Dr. Choo Su Pin, the President of Singapore Society of Oncology, and a Senior Medical Oncologist at Mount Elizabeth Novena Hospital in Singapore, was involved in some of the research and trials that led to several of those new therapies being approved.
We recently had an opportunity to ask her about the impact of HCC and what the new therapies mean for patients.
WPT: What is hepatocellular carcinoma and why is life expectancy so low after diagnosis?
Dr. Choo: Hepatocellular carcinoma (HCC) is the medical name for liver cancer. HCC is a primary malignancy of the liver and occurs predominantly in patients with underlying chronic liver disease and cirrhosis. Cirrhosis is a late stage of scarring (fibrosis) of the liver caused by many forms of liver diseases and conditions, such as hepatitis and chronic alcoholism.

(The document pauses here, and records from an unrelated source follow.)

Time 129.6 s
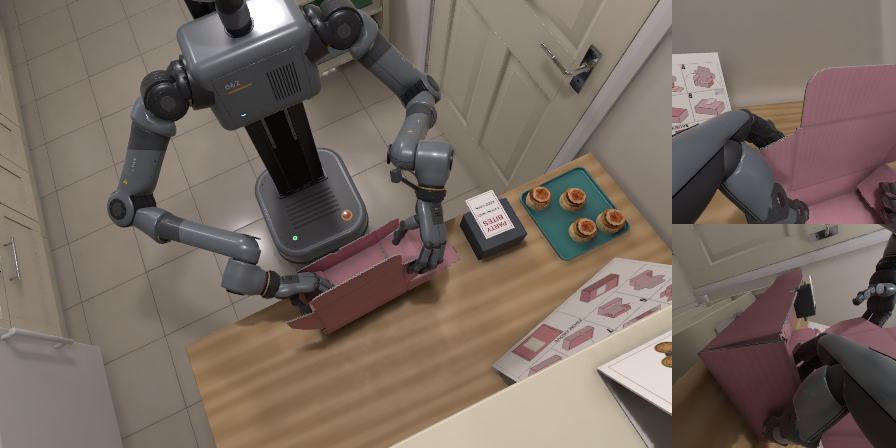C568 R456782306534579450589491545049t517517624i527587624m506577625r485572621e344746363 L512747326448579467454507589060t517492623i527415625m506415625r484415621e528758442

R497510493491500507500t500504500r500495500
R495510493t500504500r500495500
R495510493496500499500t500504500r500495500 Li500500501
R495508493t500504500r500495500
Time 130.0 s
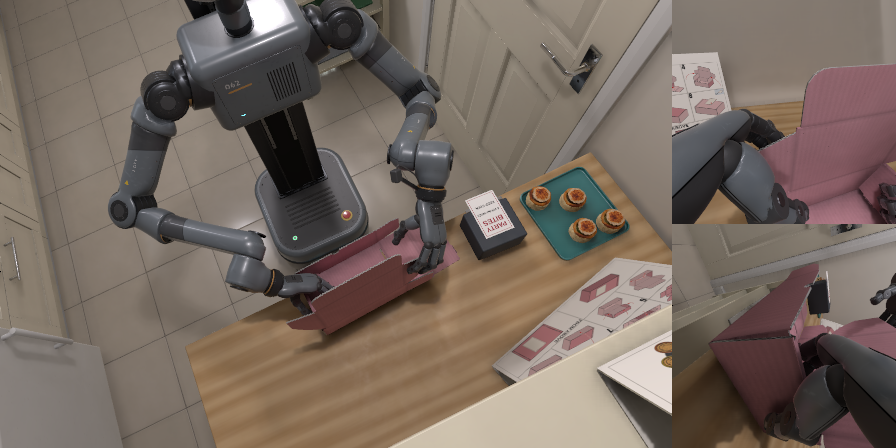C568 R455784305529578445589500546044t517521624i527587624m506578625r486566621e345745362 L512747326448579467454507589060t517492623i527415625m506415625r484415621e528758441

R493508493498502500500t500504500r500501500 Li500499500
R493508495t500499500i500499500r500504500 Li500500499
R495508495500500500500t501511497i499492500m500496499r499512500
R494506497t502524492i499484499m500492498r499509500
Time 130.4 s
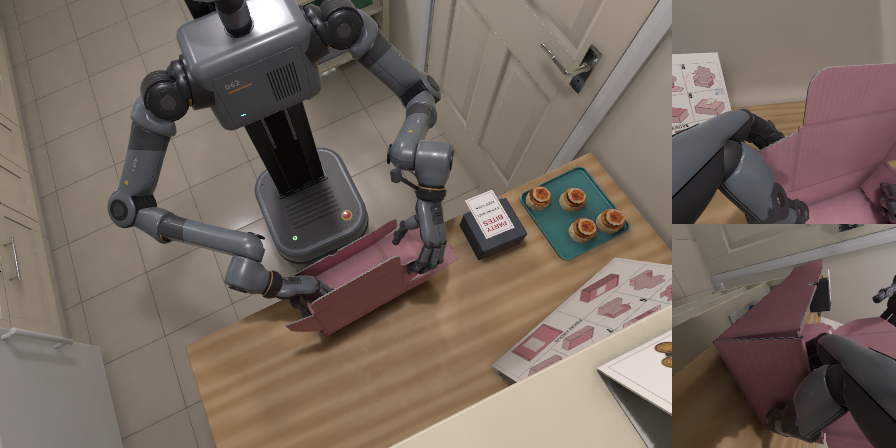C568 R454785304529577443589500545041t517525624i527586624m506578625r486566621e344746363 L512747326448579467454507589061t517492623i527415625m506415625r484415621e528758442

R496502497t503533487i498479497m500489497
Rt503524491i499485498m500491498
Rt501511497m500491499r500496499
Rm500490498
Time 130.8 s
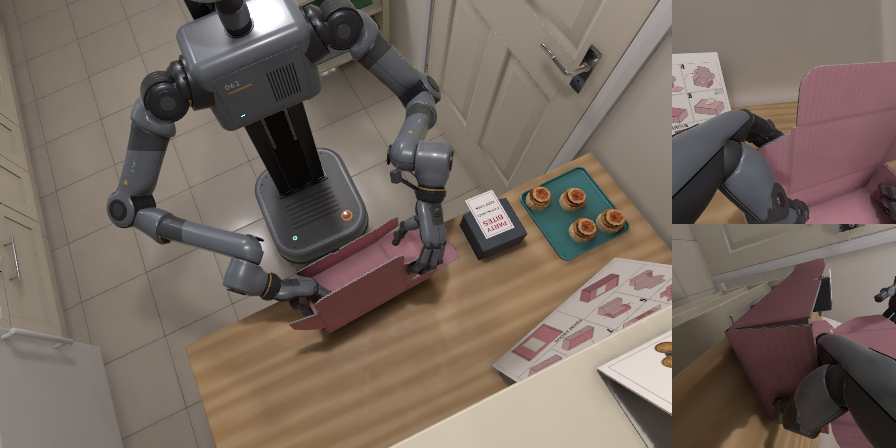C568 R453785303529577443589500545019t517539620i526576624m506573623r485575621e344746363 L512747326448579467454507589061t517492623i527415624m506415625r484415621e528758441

Like any other part of the body, the cells in the liver can undergo changes to form cancer. We think HCC possibly starts when hepatic stem cells in the liver responsible for repairing it start to multiply out of control in response to chronic liver damage but that remains the subject of investigation.
Like most cancers the prognosis for HCC patients varies depending on the stage of the cancer when it is detected. For stage I and sometimes stage II we can aim for curative treatment but for stages III and IV we are limited to palliative care with the aim of trying to control the cancer and prolong survival.
WPT: Why does liver cancer affect men so much earlier in their lives than other major cancers like lung and colorectal cancer?
Dr. Choo: It is because the leading cause of liver cancer or HCC is Chronic Hepatitis B infection and the most common cause of Hepatitis B infection is babies being infected by their mothers. A chronic HCC infection for 40 or 50 years from infancy can cause HCC in early middle age 45 to 55.
Compare that to say lung cancer for which the most common cause is tobacco smoking. Most smokers start in there mid to late teens say 18. The longer they smoke the higher their risk of developing lung cancer so while smoking related lung cancer is sometimes seen in patients in their forties it is most commonly seen in the late sixties and early seventies, 40 or 50 years after they started smoking.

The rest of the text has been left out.